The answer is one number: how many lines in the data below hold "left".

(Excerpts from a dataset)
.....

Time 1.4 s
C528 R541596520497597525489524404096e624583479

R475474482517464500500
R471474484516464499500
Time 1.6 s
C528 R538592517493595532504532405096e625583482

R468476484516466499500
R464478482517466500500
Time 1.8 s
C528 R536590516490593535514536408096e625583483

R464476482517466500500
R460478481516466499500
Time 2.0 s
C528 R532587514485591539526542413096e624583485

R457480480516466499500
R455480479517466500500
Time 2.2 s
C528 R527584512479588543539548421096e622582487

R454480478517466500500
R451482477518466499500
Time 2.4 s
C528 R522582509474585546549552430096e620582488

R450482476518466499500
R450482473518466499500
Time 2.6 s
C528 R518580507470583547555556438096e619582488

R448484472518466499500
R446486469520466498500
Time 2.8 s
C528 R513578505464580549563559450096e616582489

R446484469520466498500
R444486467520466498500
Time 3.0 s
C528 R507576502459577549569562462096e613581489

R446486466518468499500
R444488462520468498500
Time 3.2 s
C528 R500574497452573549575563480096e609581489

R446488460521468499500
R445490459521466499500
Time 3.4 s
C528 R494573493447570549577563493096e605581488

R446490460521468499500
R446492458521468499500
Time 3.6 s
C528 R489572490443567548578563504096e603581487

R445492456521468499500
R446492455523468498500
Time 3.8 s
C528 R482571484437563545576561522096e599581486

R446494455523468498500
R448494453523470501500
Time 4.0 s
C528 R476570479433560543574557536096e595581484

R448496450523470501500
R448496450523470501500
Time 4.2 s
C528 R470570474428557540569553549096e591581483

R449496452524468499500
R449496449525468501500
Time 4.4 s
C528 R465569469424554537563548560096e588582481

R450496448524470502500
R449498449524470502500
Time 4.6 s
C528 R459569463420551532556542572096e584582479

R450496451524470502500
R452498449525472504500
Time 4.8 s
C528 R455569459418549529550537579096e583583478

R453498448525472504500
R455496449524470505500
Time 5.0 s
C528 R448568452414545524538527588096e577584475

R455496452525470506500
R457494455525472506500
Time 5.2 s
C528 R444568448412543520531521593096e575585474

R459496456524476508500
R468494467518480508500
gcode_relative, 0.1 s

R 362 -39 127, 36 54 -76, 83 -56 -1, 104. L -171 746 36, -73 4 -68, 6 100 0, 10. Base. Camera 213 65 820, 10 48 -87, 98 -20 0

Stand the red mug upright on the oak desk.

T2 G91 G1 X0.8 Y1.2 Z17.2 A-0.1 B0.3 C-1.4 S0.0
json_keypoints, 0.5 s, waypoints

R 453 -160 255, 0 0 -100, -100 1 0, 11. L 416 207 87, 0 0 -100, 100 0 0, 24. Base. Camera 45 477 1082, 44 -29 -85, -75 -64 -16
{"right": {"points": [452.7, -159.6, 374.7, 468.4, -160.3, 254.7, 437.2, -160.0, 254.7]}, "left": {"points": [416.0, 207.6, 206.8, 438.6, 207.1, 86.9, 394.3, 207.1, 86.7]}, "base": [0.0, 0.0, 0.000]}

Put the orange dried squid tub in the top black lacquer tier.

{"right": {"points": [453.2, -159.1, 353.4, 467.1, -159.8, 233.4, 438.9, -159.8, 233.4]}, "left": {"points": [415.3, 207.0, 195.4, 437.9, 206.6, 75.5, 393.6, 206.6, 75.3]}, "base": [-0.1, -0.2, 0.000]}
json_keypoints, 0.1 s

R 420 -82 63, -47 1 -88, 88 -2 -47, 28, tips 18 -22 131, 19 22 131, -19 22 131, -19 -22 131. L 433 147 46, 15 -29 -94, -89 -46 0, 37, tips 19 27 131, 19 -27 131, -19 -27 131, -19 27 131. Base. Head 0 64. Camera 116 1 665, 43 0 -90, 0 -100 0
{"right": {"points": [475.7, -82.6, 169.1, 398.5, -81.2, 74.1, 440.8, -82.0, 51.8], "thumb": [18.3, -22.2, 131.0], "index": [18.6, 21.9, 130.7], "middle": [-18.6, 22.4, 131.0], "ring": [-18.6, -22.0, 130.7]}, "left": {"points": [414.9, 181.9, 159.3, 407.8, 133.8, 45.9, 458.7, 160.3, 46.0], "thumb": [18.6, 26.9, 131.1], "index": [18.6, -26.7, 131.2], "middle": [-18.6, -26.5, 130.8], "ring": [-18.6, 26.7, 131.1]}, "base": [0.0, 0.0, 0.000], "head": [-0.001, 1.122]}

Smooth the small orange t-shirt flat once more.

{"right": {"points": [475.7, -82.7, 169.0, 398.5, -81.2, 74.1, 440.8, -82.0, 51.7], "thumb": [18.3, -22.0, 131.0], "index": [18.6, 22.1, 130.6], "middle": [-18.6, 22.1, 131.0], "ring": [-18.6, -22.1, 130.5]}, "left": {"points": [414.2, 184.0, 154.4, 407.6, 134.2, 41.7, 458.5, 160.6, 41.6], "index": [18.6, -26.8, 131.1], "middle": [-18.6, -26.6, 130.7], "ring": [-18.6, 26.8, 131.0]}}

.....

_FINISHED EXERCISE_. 4